自分で対応しやすいのは、フィルター掃除、ドレンホース先端の見えるゴミ取り、設定温度や風向きの見直しまでです。ここを試しても改善しない場合は、内部のドレンパン詰まり、送風ファンの汚れ、配管の不具合、設置不良などが疑われます。

こんなときは早めに点検を

  • 何度拭いてもすぐ水漏れする
  • 暖房以外で毎回ポタポタ落ちる
  • 異音や異臭もある
  • エアコンの下だけでなく壁の中まで濡れている
  • 購入から長年たっている

内部の分解が必要な作業は、感電や破損のリスクがあります。市販の洗浄スプレーを奥まで大量に使うと、かえって汚れが固まったり水漏れが悪化したりすることもあるので注意したいですね。

水漏れを防ぐための日常メンテナンス

予防の基本は、汚れをためないことです。2週間から1か月に1回を目安にフィルターを確認し、ホコリが目立ってきたら掃除します。冷房シーズンの前後には、ドレンホースの出口がふさがっていないかも見ておくと安心です。

  • フィルター掃除を習慣にする
  • 室外のドレンホース先端を塞がない
  • 冷房後に送風運転で内部を乾かす
  • 長期間使わない前後に試運転する

特に送風運転は見落とされがちですが、内部の湿気を減らせるので、カビ対策にも役立ちますよ。

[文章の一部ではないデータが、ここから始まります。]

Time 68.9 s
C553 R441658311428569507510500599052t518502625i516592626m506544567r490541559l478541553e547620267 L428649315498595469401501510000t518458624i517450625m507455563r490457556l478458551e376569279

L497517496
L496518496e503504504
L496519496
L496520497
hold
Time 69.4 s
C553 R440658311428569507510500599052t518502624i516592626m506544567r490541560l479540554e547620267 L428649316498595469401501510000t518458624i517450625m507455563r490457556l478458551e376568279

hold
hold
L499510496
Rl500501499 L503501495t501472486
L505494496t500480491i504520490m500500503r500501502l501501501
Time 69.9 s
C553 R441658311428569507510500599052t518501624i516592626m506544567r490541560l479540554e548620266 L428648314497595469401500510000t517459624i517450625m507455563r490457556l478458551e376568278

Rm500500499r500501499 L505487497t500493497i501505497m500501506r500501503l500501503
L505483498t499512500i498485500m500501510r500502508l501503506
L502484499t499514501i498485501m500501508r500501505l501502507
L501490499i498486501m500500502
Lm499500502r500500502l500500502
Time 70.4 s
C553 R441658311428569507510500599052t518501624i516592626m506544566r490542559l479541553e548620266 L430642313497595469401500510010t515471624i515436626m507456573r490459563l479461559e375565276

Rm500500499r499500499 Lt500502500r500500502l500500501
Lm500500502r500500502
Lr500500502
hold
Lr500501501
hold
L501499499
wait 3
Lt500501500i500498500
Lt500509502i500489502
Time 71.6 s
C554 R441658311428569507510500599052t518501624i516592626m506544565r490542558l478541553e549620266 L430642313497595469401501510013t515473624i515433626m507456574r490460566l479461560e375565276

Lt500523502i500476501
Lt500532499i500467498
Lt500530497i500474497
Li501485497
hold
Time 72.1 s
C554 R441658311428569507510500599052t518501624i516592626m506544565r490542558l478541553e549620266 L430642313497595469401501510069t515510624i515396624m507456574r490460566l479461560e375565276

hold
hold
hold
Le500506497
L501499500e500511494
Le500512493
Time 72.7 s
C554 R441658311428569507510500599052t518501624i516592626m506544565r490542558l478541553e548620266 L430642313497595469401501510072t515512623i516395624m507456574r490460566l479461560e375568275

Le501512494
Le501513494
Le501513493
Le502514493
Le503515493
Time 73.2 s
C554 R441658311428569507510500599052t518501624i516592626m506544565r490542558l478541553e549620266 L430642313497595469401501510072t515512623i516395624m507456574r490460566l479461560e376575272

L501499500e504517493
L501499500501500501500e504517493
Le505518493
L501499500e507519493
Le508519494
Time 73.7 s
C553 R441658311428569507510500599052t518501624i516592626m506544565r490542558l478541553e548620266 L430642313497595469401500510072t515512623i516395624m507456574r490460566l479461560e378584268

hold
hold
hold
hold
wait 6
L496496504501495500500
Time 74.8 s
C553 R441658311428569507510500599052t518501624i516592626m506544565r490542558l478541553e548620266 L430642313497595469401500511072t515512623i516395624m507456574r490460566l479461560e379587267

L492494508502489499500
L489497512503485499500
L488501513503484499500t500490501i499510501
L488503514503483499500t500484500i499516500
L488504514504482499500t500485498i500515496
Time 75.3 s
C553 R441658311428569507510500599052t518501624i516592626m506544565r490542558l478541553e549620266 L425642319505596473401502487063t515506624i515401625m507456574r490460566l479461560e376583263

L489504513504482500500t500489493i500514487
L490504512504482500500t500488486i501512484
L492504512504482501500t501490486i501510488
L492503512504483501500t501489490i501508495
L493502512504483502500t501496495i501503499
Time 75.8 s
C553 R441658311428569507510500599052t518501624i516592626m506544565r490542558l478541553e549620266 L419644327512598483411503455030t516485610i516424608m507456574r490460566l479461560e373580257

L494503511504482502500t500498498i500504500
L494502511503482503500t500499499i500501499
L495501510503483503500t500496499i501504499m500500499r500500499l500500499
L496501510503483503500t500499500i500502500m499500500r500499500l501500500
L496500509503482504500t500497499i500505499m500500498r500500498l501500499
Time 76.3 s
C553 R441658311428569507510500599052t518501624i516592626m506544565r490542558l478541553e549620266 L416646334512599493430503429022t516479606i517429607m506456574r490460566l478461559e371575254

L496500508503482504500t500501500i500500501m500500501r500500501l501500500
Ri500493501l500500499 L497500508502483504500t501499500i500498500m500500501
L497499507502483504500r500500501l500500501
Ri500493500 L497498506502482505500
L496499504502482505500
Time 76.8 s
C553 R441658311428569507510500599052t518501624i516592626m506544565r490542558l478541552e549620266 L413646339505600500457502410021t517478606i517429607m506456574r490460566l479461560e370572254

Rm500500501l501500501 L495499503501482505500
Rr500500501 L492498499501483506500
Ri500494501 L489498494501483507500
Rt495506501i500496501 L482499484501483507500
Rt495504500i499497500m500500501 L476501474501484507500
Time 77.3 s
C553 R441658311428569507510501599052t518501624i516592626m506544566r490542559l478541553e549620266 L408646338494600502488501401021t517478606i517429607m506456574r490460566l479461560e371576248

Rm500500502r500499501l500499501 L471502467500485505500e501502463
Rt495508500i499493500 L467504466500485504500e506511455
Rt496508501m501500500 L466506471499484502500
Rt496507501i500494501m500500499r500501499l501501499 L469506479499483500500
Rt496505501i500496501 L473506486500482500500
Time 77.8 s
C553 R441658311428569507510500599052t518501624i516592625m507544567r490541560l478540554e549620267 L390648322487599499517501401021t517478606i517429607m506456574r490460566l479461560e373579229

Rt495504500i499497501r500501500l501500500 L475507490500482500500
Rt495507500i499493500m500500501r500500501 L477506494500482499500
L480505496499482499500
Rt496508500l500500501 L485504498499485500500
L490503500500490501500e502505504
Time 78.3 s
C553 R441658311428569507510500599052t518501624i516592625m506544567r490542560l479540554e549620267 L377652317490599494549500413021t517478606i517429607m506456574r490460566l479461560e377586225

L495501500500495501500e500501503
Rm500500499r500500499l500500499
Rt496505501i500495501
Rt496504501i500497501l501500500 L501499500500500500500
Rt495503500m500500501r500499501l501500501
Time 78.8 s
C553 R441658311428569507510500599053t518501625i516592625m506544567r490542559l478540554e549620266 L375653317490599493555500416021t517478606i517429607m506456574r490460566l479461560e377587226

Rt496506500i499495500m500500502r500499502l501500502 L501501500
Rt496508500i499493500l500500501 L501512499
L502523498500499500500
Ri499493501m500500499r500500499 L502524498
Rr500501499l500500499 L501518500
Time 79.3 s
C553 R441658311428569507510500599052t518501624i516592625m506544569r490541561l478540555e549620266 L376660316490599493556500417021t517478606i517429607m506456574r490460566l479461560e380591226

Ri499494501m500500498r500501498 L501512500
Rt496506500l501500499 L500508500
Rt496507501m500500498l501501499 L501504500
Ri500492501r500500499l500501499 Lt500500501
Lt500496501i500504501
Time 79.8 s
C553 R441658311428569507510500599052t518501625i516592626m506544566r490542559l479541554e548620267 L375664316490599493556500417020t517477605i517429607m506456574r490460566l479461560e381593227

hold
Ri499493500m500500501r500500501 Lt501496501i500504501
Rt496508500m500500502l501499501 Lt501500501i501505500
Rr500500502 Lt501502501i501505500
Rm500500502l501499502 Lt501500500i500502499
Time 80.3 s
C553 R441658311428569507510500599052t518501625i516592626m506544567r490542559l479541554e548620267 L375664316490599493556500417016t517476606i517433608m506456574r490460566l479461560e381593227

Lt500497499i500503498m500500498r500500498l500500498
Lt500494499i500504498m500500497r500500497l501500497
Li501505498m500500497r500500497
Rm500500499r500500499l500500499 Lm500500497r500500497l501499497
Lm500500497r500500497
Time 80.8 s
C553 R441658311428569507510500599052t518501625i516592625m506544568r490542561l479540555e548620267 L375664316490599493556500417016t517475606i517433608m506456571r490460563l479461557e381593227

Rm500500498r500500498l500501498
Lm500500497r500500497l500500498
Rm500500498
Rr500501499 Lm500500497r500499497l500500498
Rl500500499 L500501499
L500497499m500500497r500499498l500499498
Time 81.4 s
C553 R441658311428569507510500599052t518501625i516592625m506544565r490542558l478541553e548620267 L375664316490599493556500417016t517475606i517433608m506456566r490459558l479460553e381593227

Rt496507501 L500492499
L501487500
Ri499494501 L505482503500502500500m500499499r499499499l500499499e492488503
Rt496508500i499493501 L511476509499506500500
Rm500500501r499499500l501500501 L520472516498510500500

ちょっと役立つ豆知識 水漏れとカビはつながりやすいです

エアコンの水漏れがあったとき、単に床が濡れるだけと思いがちですが、実は壁紙の裏やカーテン、窓まわりに湿気が残るとカビが広がりやすくなります。水漏れを拭いたあとは、床だけでなく周囲もしっかり乾かすのがコツです。サーキュレーターや換気を使うと乾きやすいですよ。

知っておくと安心な裏技 試運転で早めに異変を見つける

本格的に暑くなる前に、冷房を10〜15分ほど試運転しておくと、水漏れやニオイ、風量低下に早く気づけます。真夏に急いで使い始めてから不具合に気づくと、修理や点検の依頼が混みやすいので、少し早めの確認が意外と大切です。

まとめ

エアコンの水漏れ・ポタポタの原因は、ドレンホースの詰まり、フィルターや内部の汚れ、本体の傾き、結露の増えすぎが中心です。まずは運転を止めて安全を確保し、フィルターとドレンホース先端を確認しましょう。簡単な掃除や設定の見直しで改善することもありますが、直らない場合は無理せず点検を依頼するのが安心です。早めに対処すれば、大きな故障やお部屋の傷みを防ぎやすいですよ。